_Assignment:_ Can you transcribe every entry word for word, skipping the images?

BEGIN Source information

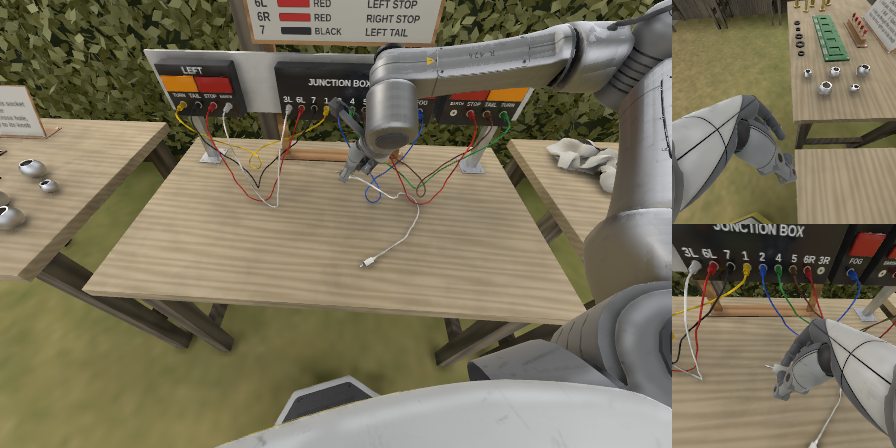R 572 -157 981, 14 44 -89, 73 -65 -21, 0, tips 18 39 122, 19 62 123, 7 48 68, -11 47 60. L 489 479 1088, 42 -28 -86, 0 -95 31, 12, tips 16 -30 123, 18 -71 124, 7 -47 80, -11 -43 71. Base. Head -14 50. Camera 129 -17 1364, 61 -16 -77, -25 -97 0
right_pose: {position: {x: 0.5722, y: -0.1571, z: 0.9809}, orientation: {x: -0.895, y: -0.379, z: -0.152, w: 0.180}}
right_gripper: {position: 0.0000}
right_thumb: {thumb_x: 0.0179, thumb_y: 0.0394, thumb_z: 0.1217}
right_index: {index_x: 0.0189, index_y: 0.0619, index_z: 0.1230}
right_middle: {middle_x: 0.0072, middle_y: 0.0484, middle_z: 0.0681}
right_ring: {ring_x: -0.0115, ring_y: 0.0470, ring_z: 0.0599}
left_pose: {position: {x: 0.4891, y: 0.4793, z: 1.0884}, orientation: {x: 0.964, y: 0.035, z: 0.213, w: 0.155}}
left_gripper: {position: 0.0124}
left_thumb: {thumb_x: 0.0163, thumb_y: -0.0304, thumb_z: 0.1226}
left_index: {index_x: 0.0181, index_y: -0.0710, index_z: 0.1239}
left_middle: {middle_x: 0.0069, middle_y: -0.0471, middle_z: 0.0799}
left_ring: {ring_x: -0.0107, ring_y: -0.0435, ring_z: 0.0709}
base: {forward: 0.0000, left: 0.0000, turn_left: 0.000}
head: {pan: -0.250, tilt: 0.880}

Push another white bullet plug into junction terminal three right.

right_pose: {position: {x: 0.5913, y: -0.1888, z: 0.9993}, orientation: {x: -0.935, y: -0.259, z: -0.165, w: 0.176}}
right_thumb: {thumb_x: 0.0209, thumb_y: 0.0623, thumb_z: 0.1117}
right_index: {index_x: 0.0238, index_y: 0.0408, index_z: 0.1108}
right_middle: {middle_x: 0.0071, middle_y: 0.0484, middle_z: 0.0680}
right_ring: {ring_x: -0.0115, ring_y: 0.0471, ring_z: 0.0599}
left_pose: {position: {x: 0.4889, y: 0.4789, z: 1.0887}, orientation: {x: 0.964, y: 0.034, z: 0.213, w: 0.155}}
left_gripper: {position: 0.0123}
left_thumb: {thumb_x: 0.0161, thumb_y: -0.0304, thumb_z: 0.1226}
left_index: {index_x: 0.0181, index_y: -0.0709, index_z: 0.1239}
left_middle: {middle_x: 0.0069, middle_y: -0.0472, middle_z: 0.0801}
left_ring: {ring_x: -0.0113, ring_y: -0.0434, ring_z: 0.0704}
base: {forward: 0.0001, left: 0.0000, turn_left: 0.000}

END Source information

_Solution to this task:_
R 572 -157 981, 14 44 -89, 73 -65 -21, 0, tips 18 39 122, 19 62 123, 7 48 68, -11 47 60. L 489 479 1088, 42 -28 -86, 0 -95 31, 12, tips 16 -30 123, 18 -71 124, 7 -47 80, -11 -43 71. Base. Head -14 50. Camera 129 -17 1364, 61 -16 -77, -25 -97 0
right_pose: {position: {x: 0.5722, y: -0.1571, z: 0.9809}, orientation: {x: -0.895, y: -0.379, z: -0.152, w: 0.180}}
right_gripper: {position: 0.0000}
right_thumb: {thumb_x: 0.0179, thumb_y: 0.0394, thumb_z: 0.1217}
right_index: {index_x: 0.0189, index_y: 0.0619, index_z: 0.1230}
right_middle: {middle_x: 0.0072, middle_y: 0.0484, middle_z: 0.0681}
right_ring: {ring_x: -0.0115, ring_y: 0.0470, ring_z: 0.0599}
left_pose: {position: {x: 0.4891, y: 0.4793, z: 1.0884}, orientation: {x: 0.964, y: 0.035, z: 0.213, w: 0.155}}
left_gripper: {position: 0.0124}
left_thumb: {thumb_x: 0.0163, thumb_y: -0.0304, thumb_z: 0.1226}
left_index: {index_x: 0.0181, index_y: -0.0710, index_z: 0.1239}
left_middle: {middle_x: 0.0069, middle_y: -0.0471, middle_z: 0.0799}
left_ring: {ring_x: -0.0107, ring_y: -0.0435, ring_z: 0.0709}
base: {forward: 0.0000, left: 0.0000, turn_left: 0.000}
head: {pan: -0.250, tilt: 0.880}

Push another white bullet plug into junction terminal three right.

right_pose: {position: {x: 0.5913, y: -0.1888, z: 0.9993}, orientation: {x: -0.935, y: -0.259, z: -0.165, w: 0.176}}
right_thumb: {thumb_x: 0.0209, thumb_y: 0.0623, thumb_z: 0.1117}
right_index: {index_x: 0.0238, index_y: 0.0408, index_z: 0.1108}
right_middle: {middle_x: 0.0071, middle_y: 0.0484, middle_z: 0.0680}
right_ring: {ring_x: -0.0115, ring_y: 0.0471, ring_z: 0.0599}
left_pose: {position: {x: 0.4889, y: 0.4789, z: 1.0887}, orientation: {x: 0.964, y: 0.034, z: 0.213, w: 0.155}}
left_gripper: {position: 0.0123}
left_thumb: {thumb_x: 0.0161, thumb_y: -0.0304, thumb_z: 0.1226}
left_index: {index_x: 0.0181, index_y: -0.0709, index_z: 0.1239}
left_middle: {middle_x: 0.0069, middle_y: -0.0472, middle_z: 0.0801}
left_ring: {ring_x: -0.0113, ring_y: -0.0434, ring_z: 0.0704}
base: {forward: 0.0001, left: 0.0000, turn_left: 0.000}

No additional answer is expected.